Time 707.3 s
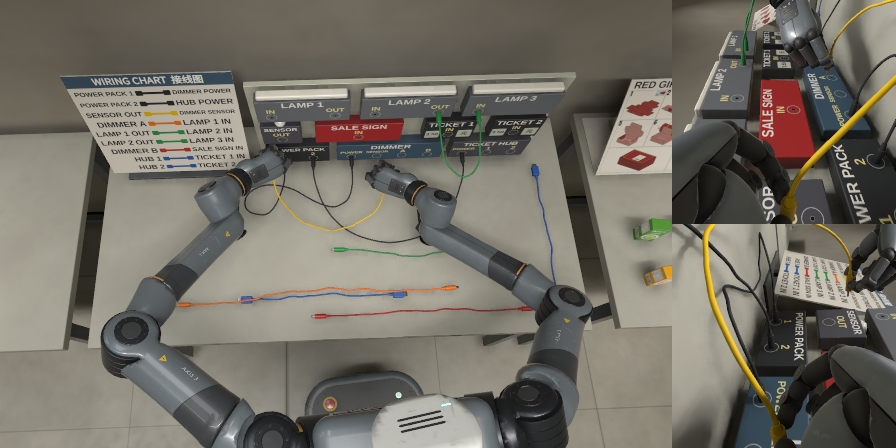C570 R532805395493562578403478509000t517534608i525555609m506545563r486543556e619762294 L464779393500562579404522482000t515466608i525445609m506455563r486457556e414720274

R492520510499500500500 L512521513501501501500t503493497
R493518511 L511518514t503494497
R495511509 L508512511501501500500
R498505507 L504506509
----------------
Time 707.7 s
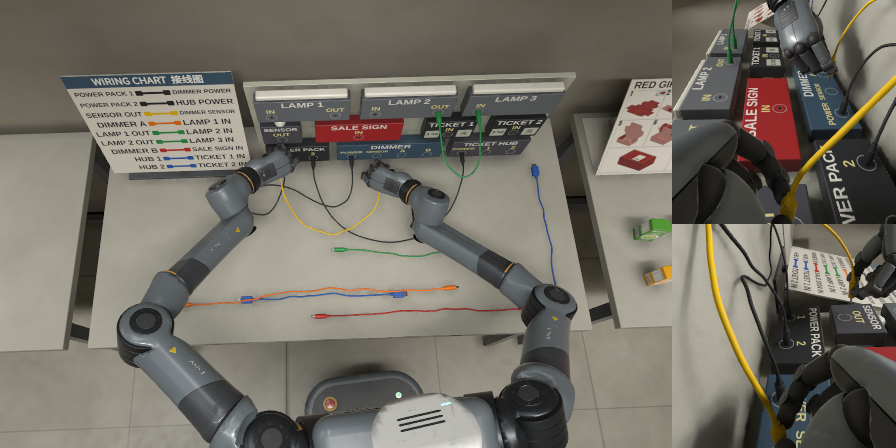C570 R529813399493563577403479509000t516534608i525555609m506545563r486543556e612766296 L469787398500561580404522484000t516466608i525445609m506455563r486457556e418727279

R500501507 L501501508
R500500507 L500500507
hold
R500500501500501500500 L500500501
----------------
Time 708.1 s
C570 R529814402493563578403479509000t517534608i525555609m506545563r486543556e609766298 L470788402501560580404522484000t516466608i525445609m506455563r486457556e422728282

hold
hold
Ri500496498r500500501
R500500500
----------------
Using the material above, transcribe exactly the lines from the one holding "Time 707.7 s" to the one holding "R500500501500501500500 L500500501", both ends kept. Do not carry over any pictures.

Time 707.7 s
C570 R529813399493563577403479509000t516534608i525555609m506545563r486543556e612766296 L469787398500561580404522484000t516466608i525445609m506455563r486457556e418727279

R500501507 L501501508
R500500507 L500500507
hold
R500500501500501500500 L500500501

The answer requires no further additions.